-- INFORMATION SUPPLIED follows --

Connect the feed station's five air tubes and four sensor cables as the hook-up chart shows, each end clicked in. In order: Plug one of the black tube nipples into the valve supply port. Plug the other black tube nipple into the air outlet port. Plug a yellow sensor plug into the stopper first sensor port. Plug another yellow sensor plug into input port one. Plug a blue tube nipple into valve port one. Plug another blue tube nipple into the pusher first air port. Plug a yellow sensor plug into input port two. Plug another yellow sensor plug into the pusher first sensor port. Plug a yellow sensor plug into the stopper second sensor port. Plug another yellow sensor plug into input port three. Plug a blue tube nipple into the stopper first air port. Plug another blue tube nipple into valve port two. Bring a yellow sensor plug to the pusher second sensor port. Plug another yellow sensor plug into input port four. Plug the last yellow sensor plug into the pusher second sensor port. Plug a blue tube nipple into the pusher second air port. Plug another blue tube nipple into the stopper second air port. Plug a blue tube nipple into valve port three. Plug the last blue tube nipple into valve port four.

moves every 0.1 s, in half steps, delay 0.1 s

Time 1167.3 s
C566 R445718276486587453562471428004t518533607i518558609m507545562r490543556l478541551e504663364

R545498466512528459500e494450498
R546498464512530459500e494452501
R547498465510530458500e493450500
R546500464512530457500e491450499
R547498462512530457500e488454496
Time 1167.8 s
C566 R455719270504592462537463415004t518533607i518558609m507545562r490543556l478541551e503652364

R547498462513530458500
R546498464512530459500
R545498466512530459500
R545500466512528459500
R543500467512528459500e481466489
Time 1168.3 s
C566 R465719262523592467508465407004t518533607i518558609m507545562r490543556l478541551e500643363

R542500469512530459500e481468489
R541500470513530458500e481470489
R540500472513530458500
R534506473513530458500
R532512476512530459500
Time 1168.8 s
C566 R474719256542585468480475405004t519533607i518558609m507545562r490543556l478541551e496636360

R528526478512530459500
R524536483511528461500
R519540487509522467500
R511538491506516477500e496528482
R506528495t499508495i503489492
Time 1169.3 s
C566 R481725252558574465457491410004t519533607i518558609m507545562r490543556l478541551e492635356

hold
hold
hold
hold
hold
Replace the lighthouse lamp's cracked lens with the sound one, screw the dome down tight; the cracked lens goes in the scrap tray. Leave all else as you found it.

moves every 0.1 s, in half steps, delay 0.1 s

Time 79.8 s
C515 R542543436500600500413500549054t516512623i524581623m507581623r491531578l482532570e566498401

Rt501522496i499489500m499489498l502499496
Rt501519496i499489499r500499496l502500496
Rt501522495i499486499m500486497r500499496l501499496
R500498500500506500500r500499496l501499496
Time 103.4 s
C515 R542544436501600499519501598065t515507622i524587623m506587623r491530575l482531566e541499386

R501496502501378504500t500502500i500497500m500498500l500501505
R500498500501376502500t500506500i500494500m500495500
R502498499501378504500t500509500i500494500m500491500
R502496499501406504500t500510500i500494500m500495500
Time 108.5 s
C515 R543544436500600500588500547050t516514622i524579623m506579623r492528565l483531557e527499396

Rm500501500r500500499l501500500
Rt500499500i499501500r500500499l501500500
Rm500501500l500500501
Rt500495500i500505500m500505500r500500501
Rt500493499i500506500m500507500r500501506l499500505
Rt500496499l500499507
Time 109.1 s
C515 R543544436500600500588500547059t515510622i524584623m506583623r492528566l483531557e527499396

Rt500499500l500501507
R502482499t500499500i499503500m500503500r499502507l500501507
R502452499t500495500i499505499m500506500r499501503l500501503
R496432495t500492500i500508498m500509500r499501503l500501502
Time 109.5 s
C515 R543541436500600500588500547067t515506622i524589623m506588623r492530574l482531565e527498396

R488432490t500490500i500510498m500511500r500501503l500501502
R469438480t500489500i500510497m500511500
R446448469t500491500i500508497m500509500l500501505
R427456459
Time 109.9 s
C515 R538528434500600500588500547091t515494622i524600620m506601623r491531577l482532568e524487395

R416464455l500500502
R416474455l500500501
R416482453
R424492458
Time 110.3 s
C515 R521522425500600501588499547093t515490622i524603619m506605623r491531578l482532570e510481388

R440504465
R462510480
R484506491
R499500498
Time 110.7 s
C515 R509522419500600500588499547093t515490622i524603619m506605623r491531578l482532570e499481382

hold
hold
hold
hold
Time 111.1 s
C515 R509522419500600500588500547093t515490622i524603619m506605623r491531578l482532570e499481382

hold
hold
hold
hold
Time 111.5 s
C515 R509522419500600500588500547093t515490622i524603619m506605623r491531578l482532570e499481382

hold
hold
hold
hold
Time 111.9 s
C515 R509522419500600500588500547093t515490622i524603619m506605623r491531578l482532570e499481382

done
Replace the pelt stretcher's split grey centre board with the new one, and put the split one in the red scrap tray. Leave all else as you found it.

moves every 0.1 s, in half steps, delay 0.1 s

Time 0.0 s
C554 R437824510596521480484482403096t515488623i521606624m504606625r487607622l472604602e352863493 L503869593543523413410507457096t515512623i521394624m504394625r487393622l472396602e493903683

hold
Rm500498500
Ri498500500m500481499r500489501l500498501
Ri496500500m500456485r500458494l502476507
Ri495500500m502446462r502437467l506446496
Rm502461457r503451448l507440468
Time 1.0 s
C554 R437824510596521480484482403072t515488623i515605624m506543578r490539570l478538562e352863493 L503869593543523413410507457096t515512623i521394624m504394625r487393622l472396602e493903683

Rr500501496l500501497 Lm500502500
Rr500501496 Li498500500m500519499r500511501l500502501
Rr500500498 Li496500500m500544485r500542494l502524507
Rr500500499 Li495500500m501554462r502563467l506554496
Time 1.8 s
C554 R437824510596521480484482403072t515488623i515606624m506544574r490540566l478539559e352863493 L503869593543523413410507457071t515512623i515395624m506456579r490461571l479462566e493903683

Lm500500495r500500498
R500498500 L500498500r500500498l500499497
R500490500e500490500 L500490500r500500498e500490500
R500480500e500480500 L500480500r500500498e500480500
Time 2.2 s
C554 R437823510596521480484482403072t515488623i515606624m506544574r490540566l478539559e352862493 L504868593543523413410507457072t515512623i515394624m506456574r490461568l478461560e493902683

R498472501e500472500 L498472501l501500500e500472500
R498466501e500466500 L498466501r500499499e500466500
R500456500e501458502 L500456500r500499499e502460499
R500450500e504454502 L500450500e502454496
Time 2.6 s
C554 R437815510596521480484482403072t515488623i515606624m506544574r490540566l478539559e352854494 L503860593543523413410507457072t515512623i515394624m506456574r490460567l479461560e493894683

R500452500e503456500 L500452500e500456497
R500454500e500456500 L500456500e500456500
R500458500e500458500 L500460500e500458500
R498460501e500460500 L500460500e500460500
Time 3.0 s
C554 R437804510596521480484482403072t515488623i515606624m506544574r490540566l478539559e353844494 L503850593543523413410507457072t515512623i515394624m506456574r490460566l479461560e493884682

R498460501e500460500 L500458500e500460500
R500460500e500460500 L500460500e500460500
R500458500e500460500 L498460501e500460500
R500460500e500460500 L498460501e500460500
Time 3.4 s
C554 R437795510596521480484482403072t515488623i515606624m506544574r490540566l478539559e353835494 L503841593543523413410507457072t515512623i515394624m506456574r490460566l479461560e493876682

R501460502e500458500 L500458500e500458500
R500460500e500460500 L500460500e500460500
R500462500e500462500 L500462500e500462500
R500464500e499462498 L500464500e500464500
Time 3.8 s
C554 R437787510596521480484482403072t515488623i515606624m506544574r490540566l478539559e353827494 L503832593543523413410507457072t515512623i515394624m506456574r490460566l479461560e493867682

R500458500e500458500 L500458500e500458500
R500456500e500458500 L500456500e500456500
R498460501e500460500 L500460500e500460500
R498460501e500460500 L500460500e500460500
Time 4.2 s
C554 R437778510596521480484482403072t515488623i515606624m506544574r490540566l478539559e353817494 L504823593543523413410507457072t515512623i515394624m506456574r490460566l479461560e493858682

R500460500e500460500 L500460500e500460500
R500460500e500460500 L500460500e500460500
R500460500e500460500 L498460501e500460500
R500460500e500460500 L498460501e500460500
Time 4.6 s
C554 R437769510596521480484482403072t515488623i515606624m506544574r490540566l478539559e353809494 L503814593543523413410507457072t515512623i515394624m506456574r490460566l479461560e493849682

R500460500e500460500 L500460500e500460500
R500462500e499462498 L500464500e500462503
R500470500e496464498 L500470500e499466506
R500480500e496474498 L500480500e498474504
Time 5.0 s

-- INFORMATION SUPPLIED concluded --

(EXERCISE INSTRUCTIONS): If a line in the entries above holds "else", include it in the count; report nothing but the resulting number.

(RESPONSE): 2